Pengendalian secara biologis
Pengendalian secara biologis dilakukan oleh manusia, parasit, predator atau pathogen dalam lingkungan tertentu untuk menekan pertumbuhan beberapa jenis gulma atau hama yang ditargetkan. Pengendalian secara biologis dapat dilakukan dengan mengurangi populasi gulma air yang invasif guna menurunkan tingkat populasinya yang disesuaikan dengan habitat ikan dan satwa lainnya atau disesuaikan dengan pemanfaatan badan air tersebut misalnya untuk keperluan rekreasi. Oleh karena itu, tujuan pengendalian secara biologis amat sesuai dengan pengelolaan gulma air terpadu, yaitu bukan berwujud eradikasi atau eliminasi total atas area tertentu.

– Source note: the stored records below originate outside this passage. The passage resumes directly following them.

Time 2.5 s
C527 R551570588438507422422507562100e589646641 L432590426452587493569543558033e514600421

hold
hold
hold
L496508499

Pengendalian secara biologis merupakan suatu pendekatan jangka panjang untuk menekan pertumbuhan spesies tumbuhan yang berlebihan. Kelemahan penggunaan pengendalian secara biologis adalah hasilnya akan cukup efektif diperoleh setelah beberapa tahun. Metode penekanan jangka panjang seperti ini sangat baik diterapkan pada area dengan prioritas rendah, pada lokasi dimana penggunaan strategi pengendalian yang lain akan mengalami biaya yang sangat mahal atau dilakukan secara bersamaan dengan metode pengendalian yang lain yang dampaknya jangka pendek, misalnya digunakan secara bersamaan dengan metode mekanik atau dipadukan dengan pengendalian secara kimia (Getsinger, Kurt Et al, 2005).

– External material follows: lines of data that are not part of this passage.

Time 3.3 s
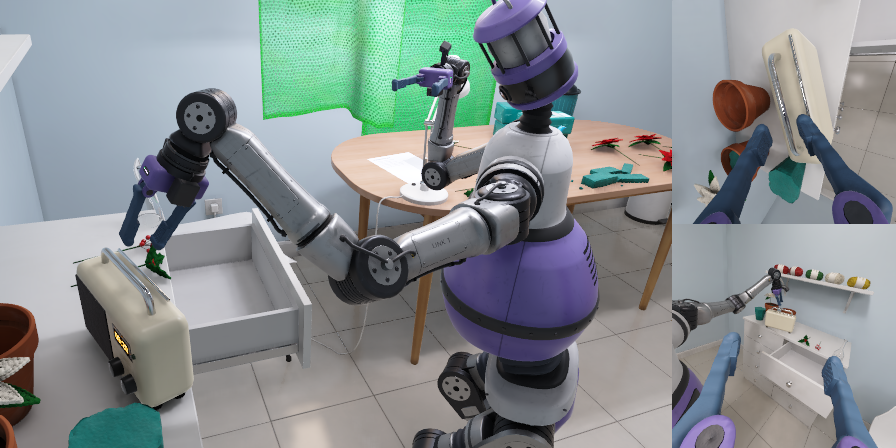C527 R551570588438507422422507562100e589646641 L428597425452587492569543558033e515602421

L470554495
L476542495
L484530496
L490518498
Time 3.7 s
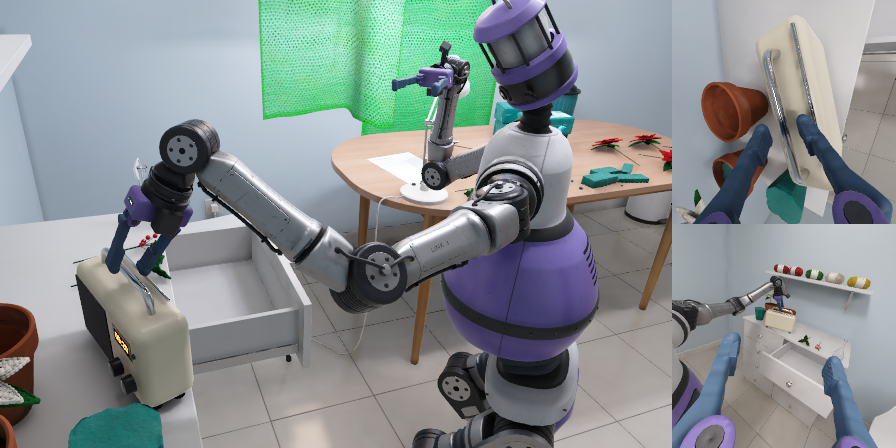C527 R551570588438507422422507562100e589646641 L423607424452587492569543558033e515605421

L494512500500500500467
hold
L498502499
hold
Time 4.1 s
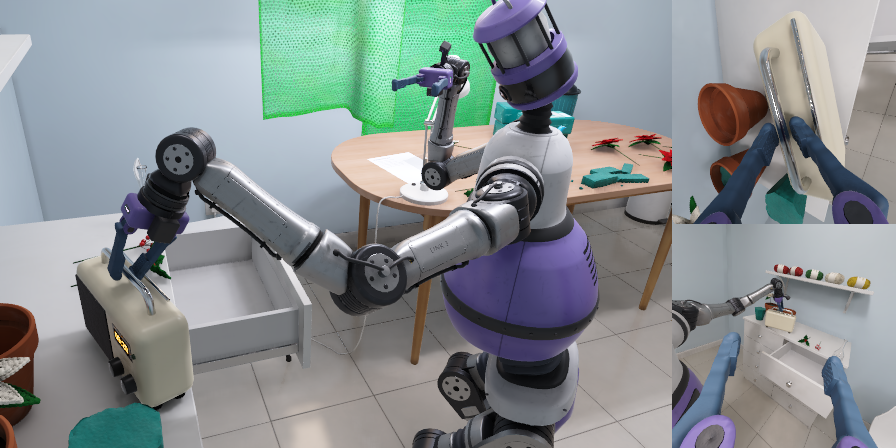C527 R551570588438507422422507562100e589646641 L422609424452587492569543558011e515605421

Ada banyak organisme telah dipertimbangkan sebagai agen pengendalian secara biologi, di antaranya triploid steril ikan koan atau sering disebut amur putih (Ctenopharyngodon idella) untuk mengendalikan beberapa jenis ganggang. Pengendalian Salvinia sp. dengan menggunakan Cyrtobagous singularis. Demikian juga eceng gondok (Eichhornia crassipes) dapat dikendalikan secara biologis dengan kumbang penggerek Neochetina bruchi dan Neochetina eichhorniae. Sedangkan jamur atau fungi yang berpotensi dapat mengendalikan gulma secara biologis ialah Uredo eichhorniae untuk eceng gondok, Myrothesium roridum untuk kiambang, dan Cerospora sp. untuk apu-apu. Di samping pengendalian biologis juga dapat dilakukan terhadap berbagai species-species dengan penggunaan ternak.

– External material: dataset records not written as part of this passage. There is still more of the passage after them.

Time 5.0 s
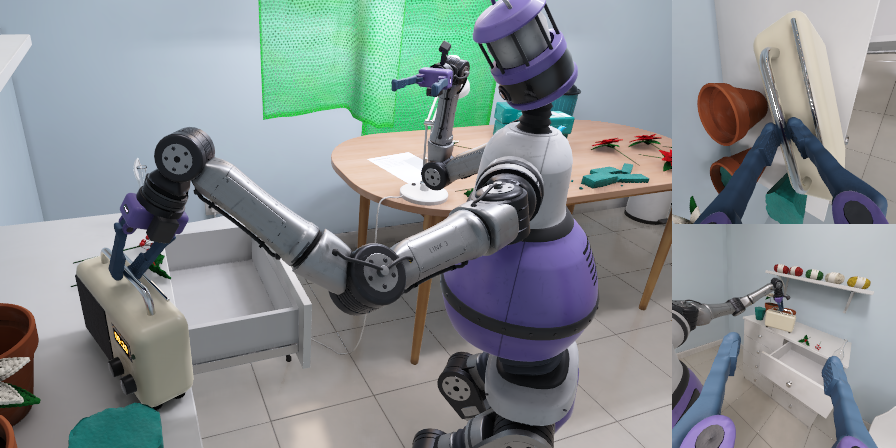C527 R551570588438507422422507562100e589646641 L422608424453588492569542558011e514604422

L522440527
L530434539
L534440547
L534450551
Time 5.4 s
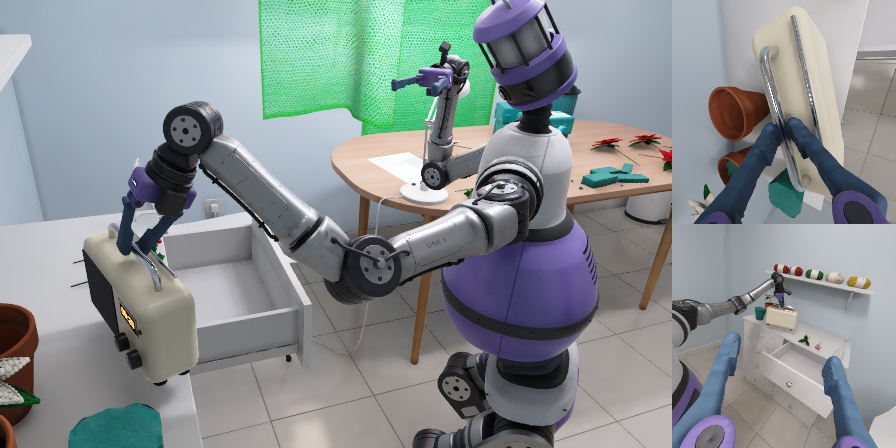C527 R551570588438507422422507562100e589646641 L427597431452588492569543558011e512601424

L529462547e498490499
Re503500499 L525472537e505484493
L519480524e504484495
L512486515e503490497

Ikan koan (Ctenopharyngodon idella) sebagai agen pengendali gulma secara biologis
(Sumber gambar: www.ecy.wa.gov)
Pengendalian secara fisik:
a. Pemungutan dengan tangan
Pemungutan gulma air dengan tangan serupa dengan kegiatan penyiangan gulma yang sering dilakukan di kebun atau di sawah yaitu memindahkan seluruh bagian tumbuhan (daun, batang, dan akar) dari danau dan membuangnya ke area lain yang jauh dari sempadan. Di dalam air yang dangkal (kurang dari 1 meter) mungkin tidak diperlukan peralatan khusus, walaupun sejenis sekop, garpu. Pisau atau sabit mungkin diperlukan jika sedimennya berat. Di dalam air lebih dalam, pemungutan dengan tangan paling baik dilengkapi dengan beberapa peralatan selam dan kantong jaring untuk mengumpulkan bagian-bagian potongan gulma. Untuk beberapa lokasi mungkin tidak cocok dengan menggunakan tangan seperti area yang sedimennya dalam karena dapat menyebabkan seseorang tertanam di dalam sedimen.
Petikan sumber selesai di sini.